Before optimizing a slow query, understand what the database is actually doing:

EXPLAIN ANALYZE
SELECT c.name, SUM(o.amount)
FROM customers c
JOIN orders o ON c.customer_id = o.customer_id
WHERE o.status = 'completed'
GROUP BY c.customer_id, c.name;

What to look for:

Seq Scan on a large table → usually means a missing index
Hash Join → efficient for large datasets (good)
Nested Loop → good for small tables, bad for large unconstrained ones
High actual rows vs estimated rows → stale table statistics; run ANALYZE table_name
High cost nodes → focus optimization there first

7. Never Concatenate User Input into SQL

SQL injection is still the most common database vulnerability. The fix is always parameterized queries:

-- NEVER DO THIS (SQL injection risk):
query = "SELECT * FROM users WHERE email = '" + user_input + "'"

-- Always use parameterized queries:
-- Python (psycopg2)
cursor.execute("SELECT * FROM users WHERE email = %s", (user_input,))

-- Node.js (pg)
client.query("SELECT * FROM users WHERE email = $1", [userInput])

-- Java (PreparedStatement)
PreparedStatement stmt = conn.prepareStatement(
    "SELECT * FROM users WHERE email = ?"
);
stmt.setString(1, userEmail);

The database driver handles escaping. User input is never interpreted as SQL.
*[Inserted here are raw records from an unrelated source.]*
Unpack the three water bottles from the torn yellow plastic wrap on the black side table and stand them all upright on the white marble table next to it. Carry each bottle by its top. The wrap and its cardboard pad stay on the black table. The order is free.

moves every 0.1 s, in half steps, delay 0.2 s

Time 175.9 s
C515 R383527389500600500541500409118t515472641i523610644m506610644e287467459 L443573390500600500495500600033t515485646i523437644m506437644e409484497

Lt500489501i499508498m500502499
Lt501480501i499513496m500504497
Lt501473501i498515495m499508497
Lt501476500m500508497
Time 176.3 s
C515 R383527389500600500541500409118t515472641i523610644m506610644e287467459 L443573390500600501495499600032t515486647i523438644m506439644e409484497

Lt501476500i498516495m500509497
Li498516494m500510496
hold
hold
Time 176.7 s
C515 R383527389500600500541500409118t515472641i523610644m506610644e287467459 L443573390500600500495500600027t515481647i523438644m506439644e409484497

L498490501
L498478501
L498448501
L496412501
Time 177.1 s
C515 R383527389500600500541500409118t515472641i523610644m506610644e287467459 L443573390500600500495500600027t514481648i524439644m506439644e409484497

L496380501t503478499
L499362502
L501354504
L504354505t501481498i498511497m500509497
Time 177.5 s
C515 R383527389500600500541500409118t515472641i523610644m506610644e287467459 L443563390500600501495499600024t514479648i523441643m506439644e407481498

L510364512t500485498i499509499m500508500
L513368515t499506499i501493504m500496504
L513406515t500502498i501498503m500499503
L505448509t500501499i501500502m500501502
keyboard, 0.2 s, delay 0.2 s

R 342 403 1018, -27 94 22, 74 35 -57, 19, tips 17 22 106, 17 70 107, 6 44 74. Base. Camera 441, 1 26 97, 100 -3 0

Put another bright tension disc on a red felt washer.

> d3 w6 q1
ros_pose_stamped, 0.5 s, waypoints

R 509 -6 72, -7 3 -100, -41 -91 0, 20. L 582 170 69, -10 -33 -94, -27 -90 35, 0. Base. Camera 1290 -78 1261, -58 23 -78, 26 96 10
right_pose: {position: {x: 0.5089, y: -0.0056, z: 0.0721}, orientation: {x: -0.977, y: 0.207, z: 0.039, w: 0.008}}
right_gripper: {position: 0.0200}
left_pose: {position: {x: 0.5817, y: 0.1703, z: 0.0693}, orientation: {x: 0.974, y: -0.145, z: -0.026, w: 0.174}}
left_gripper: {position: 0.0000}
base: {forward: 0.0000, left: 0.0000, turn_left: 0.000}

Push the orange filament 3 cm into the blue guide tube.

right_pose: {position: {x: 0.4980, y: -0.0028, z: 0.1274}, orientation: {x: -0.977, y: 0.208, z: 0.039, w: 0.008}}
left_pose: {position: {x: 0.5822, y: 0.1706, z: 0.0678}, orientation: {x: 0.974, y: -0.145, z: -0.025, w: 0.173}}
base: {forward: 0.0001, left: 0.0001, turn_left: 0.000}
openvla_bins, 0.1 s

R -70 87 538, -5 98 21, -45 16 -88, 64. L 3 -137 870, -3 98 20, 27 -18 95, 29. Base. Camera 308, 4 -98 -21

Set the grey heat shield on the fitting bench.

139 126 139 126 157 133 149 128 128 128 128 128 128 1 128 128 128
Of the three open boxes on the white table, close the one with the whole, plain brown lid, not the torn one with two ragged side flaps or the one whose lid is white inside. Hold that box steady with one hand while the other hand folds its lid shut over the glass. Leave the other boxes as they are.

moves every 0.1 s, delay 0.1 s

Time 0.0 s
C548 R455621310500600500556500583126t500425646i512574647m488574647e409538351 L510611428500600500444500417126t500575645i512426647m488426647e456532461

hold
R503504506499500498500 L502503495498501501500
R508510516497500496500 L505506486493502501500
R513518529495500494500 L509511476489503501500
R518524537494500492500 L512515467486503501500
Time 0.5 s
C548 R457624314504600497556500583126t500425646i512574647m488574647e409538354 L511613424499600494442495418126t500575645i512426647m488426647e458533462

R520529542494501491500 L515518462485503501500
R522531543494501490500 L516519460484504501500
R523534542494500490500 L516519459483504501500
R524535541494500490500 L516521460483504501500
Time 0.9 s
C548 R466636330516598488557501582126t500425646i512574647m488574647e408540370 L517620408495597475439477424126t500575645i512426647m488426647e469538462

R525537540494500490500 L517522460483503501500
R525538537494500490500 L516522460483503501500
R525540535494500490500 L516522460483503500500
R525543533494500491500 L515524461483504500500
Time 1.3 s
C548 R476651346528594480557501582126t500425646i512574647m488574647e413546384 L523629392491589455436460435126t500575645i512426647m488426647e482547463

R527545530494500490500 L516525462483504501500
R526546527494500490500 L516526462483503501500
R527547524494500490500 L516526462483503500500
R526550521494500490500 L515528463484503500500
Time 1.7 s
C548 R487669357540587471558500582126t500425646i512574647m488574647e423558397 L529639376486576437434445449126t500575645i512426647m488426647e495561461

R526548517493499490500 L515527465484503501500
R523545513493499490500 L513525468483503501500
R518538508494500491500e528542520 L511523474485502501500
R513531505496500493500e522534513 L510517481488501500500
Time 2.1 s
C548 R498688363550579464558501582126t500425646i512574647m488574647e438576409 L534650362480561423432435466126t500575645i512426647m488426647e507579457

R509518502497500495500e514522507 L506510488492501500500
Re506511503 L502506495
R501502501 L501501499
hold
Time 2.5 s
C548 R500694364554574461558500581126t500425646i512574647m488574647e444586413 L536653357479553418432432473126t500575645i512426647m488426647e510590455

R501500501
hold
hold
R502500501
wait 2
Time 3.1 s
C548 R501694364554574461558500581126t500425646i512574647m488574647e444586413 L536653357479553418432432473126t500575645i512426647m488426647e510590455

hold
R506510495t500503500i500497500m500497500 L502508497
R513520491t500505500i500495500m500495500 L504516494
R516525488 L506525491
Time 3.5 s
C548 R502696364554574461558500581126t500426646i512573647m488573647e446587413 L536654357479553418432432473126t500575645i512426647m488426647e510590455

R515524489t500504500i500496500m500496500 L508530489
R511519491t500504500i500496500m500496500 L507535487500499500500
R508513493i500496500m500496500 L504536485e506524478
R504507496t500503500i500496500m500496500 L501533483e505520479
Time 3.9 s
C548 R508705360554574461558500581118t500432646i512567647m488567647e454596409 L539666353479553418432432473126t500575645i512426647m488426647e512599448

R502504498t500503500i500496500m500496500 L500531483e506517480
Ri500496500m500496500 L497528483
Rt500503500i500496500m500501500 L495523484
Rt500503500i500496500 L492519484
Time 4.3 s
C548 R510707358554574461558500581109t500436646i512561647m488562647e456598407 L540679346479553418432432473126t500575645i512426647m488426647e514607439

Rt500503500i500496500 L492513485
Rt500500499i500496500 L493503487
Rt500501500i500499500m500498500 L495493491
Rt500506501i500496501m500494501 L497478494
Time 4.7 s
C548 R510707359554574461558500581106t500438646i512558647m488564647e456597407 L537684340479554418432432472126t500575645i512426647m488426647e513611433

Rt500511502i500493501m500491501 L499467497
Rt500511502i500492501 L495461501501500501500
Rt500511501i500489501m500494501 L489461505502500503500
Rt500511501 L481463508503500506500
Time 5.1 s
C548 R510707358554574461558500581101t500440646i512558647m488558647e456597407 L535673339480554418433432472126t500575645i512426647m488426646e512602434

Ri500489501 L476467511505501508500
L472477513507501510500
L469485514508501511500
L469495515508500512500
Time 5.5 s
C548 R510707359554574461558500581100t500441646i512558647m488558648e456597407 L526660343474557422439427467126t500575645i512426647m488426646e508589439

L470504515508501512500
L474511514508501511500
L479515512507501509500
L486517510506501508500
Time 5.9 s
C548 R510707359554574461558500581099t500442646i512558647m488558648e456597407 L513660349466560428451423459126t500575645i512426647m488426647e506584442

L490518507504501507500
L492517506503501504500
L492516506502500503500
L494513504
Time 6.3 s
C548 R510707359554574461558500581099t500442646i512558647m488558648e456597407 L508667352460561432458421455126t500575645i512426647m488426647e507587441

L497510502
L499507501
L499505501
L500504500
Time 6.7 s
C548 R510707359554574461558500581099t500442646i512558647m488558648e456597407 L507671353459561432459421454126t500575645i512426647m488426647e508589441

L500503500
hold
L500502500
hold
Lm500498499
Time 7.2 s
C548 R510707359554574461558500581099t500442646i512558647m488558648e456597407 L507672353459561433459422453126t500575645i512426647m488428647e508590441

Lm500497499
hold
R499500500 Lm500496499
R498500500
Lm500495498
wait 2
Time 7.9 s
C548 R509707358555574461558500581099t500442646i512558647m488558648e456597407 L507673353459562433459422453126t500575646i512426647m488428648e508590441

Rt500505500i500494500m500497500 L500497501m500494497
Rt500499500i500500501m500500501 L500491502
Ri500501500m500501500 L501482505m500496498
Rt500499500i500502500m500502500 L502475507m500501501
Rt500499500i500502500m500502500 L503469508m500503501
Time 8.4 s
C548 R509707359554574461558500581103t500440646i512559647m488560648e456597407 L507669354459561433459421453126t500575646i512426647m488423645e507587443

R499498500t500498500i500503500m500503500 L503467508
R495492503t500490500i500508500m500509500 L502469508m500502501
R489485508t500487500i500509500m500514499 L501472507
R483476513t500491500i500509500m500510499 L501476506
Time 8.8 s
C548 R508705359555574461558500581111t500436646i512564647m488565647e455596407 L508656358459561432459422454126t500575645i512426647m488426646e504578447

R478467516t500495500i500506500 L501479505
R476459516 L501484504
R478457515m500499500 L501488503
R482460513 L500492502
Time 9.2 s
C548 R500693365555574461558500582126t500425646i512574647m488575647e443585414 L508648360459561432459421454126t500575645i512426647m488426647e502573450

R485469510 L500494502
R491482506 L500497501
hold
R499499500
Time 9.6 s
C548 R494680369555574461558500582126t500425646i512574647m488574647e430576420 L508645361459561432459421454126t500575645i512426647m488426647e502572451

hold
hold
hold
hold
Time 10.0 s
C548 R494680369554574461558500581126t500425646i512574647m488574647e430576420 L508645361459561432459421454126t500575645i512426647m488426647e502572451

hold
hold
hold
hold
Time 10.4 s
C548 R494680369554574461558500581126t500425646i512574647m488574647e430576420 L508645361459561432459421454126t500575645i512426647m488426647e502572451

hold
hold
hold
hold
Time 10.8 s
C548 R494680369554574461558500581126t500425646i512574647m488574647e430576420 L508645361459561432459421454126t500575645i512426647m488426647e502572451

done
8. Wrap Multi-Statement Operations in Transactions

Operations that span multiple statements should succeed or fail together:

BEGIN;
    -- Transfer funds between accounts
    UPDATE accounts SET balance = balance - 500 WHERE account_id = 101;
    UPDATE accounts SET balance = balance + 500 WHERE account_id = 202;
    -- If either fails, ROLLBACK; otherwise COMMIT
COMMIT;

Without a transaction, a crash between the two UPDATE statements would leave the database in an inconsistent state (money removed but not added).

9. Preview Before Deleting or Updating

Always confirm your WHERE clause selects the right rows:

-- Run this first:
SELECT COUNT(*), MIN(order_date), MAX(order_date)
FROM orders
WHERE status = 'cancelled' AND created_at < '2024-01-01';

-- If count is right, run:
DELETE FROM orders
WHERE status = 'cancelled' AND created_at < '2024-01-01';

Many engineers wrap destructive operations in a transaction with ROLLBACK until they’re certain:

BEGIN;
DELETE FROM orders WHERE status = 'cancelled' AND created_at < '2024-01-01';
-- Check: SELECT COUNT(*) FROM orders;
ROLLBACK;  -- or COMMIT once verified

10. Use CTEs for Readability, Not Just DRY

CTEs (Common Table Expressions) aren’t just for reuse — they make complex queries readable by naming intermediate steps:

WITH
completed_orders AS (
    SELECT customer_id, SUM(amount) AS lifetime_value
    FROM orders
    WHERE status = 'completed'
    GROUP BY customer_id
),
high_value_customers AS (
    SELECT customer_id
    FROM completed_orders
    WHERE lifetime_value > 1000
)
SELECT c.name, c.email, co.lifetime_value
FROM customers c
JOIN completed_orders co USING (customer_id)
WHERE c.customer_id IN (SELECT customer_id FROM high_value_customers);

Each CTE has a name that describes what it represents — the query reads like a series of named steps.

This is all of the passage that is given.